Bahaya Rupiah Jadi Salah Satu Mata Uang Paling Loyo di Asia

3 hours ago 3

Liputan6.com, Jakarta Nilai tukar rupiah terhadap dolar Amerika Serikat terus menunjukkan pelemahan, dengan posisi penutupan pada 9 Mei 2025 masih berada di kisaran Rp16.500 per dolar AS

Chief Economist Permata Bank, Josua Pardede, mengatakan kondisi ini menempatkan rupiah sebagai salah satu mata uang di Asia yang menunjukkan kinerja kurang stabil terhadap dolar Amerika Serikat.

“Kalau kita bicara perkembangan rupiah saat ini, ini penutupan di hari tanggal 9 Mei kemarin di sekitar masih Rp16.500-an, artinya memang kita bicara kondisinya, memang sejauh ini rupiah masih menjadi salah satu currency di Asia yang mengalami kelemahan terhadap dolar AS,” kata Josua saat ditemui di kantor Permata Bank, Jakarta, Rabu (14/5/2025).

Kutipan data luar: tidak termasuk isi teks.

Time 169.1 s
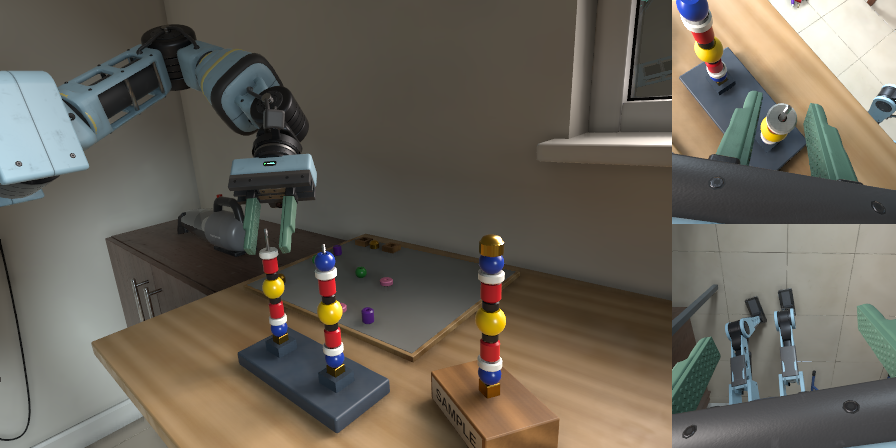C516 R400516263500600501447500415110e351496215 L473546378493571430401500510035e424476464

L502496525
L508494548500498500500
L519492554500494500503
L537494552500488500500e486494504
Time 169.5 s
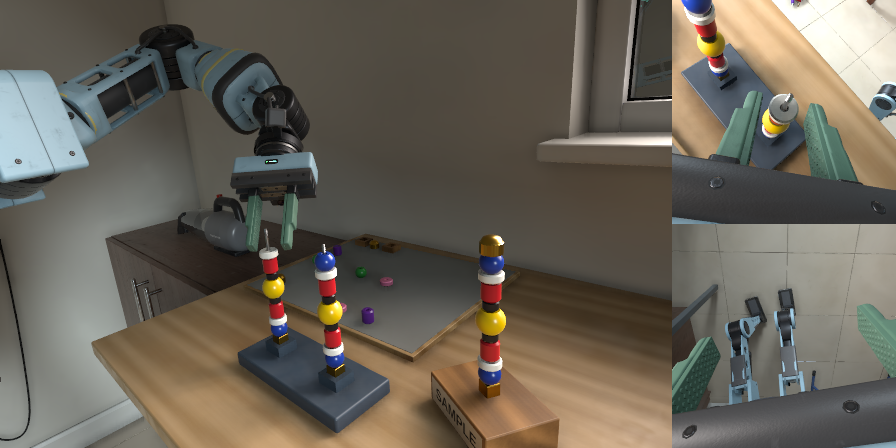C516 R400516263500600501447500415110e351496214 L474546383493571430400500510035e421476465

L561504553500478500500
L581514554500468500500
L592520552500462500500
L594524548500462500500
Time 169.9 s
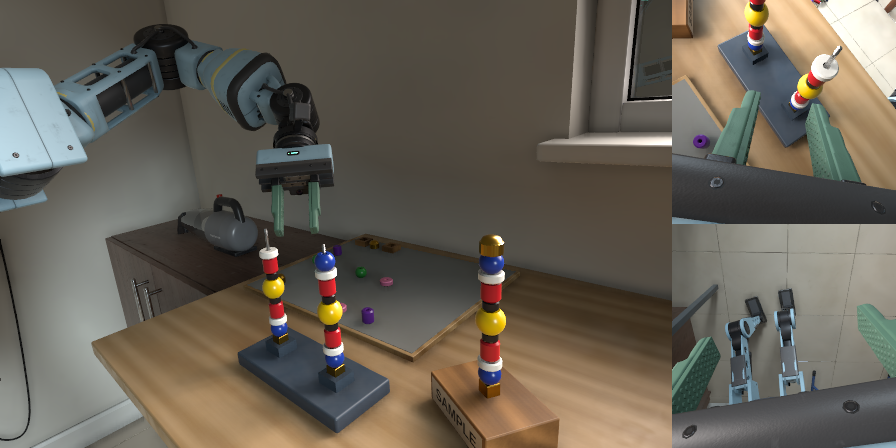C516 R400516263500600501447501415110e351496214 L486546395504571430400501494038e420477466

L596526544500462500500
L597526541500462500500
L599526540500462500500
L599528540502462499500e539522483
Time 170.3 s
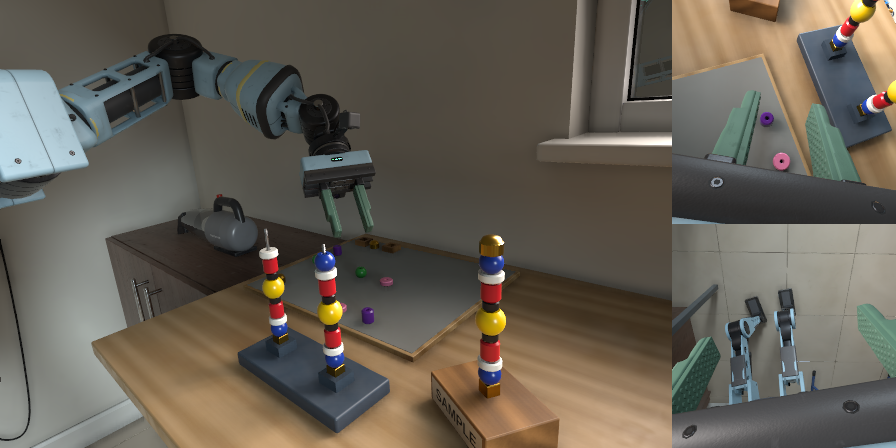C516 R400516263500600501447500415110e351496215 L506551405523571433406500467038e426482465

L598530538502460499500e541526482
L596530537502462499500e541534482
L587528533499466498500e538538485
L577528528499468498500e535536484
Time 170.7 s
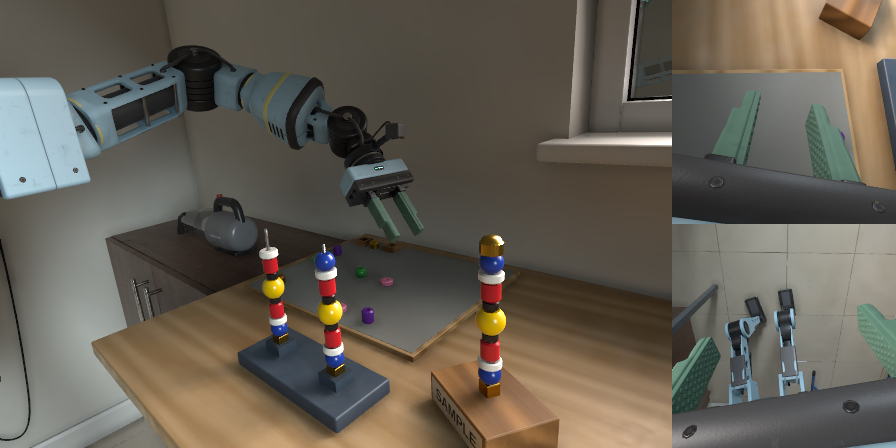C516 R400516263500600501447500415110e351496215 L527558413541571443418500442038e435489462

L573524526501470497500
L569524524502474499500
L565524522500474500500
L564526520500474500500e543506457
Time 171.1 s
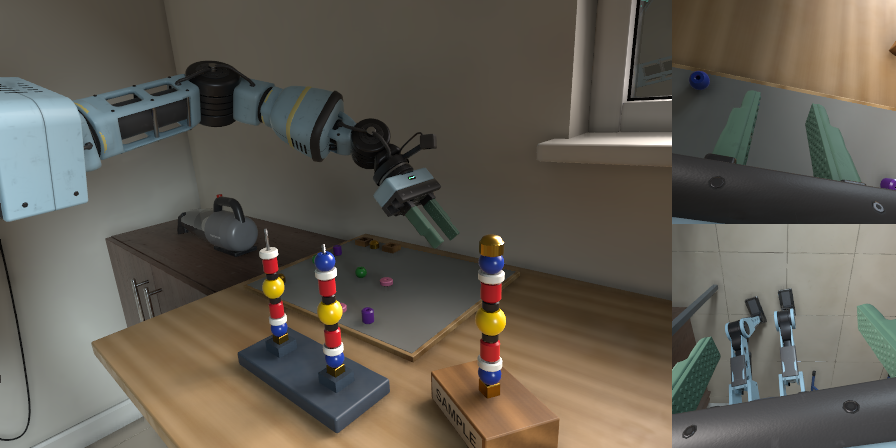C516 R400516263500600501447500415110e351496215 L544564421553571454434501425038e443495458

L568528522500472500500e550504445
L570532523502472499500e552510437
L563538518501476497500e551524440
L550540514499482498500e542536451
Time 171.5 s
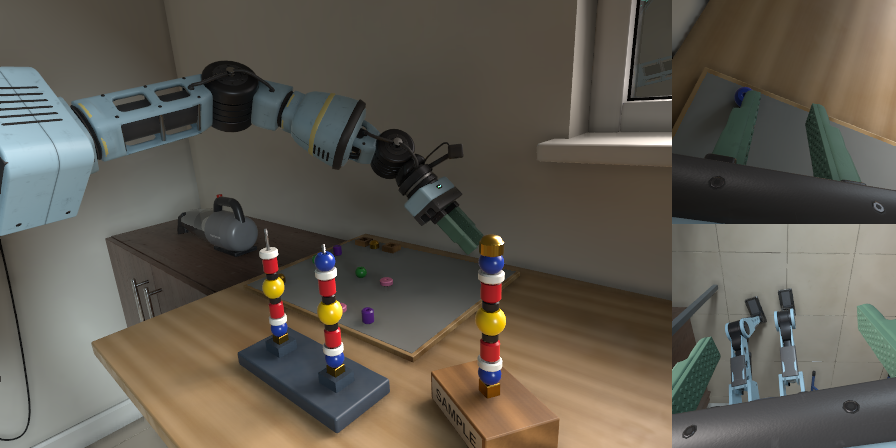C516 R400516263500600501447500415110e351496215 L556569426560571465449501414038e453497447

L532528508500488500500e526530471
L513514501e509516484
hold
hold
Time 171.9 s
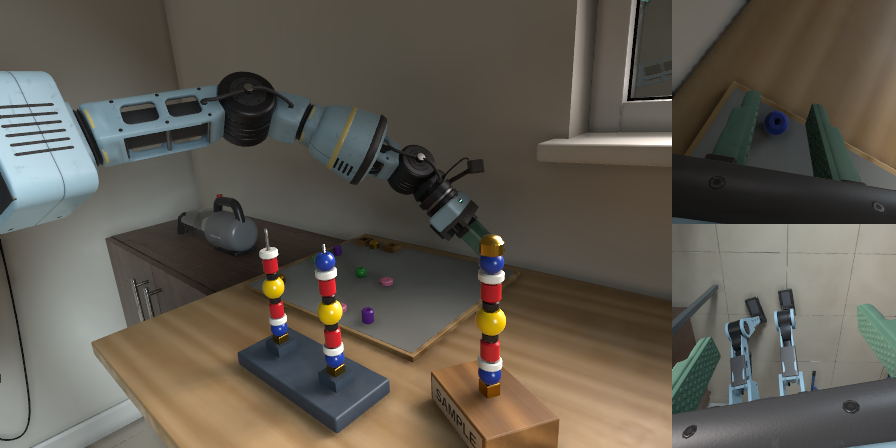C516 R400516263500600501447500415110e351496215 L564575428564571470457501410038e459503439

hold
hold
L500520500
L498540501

Salah satu faktor utama di balik tekanan terhadap rupiah adalah ekspektasi perlambatan pertumbuhan ekonomi Indonesia pada tahun ini.

Perkiraan tersebut turut memicu aksi jual bersih oleh investor asing di pasar saham, karena prospek pertumbuhan ekonomi dinilai memiliki dampak langsung terhadap potensi keuntungan korporasi.

“Karena biasanya kalau kita bicara selain sentimen, investor di pasar saham pun juga mempertimbangkan bagaimana prospek pertumbuhan ekonomi yang akan berimplikasi nantinya kepada corporate earnings, sehingga ini menjadi salah satu faktor yang juga mempengaruhi juga kinerja di nilai tukar rupiah,” jelasnya.

Pasar Obligasi Lesu, Saham Teknologi Tumbuh 84%

Selain pasar saham, tekanan juga dirasakan di pasar obligasi. Saat ini, imbal hasil obligasi pemerintah Indonesia masih berada di bawah level 6,8–6,9 persen. 

“Obligasi pun juga kalau kita melihat saat ini, pasar obligasi yield-nya pun juga masih bergisar di bawah 6,8-6,9 persen,” ujarnya.

Adapun kata Josua, di tengah berbagai tekanan tersebut, sektor teknologi menjadi sektor yang menunjukkan performa paling kuat secara tahunan, dengan kenaikan signifikan sebesar 84 persen.

“Kalau kita lihat secara spesifik misalkan di pasar saham, sampai dengan penutupan akhir minggu, akhir ya ini masih secara tahun kalender ya, masih kinerja saham-saham sektor teknologi masih berkinerja yang masih paling baik, 84 persen,” jelasnya.

Dampak Trade War, Ekonomi Indonesia Dikoreksi

Di sisi lain, ketegangan perdagangan antara Amerika Serikat dan Tiongkok turut memperburuk prospek ekonomi global. Oleh karena itu, Permata Bank telah merevisi proyeksi pertumbuhan ekonomi Indonesia ke bawah, dengan mempertimbangkan dampak langsung dari tarif resiprokal yang memengaruhi kinerja ekspor nasional.

Namun kita perlu nanti perlu mencermati juga ya, “kalau kita bicara trade war ini ataupun perang dagang antara Amerika Serikat dan juga China, secara umum mungkin kami dapat sampaikan bahwa kami mempertimbangkan dan sudah merevisi ke bawah pertumbuhan ekonomi Indonesia tahun ini,” pungkasnya.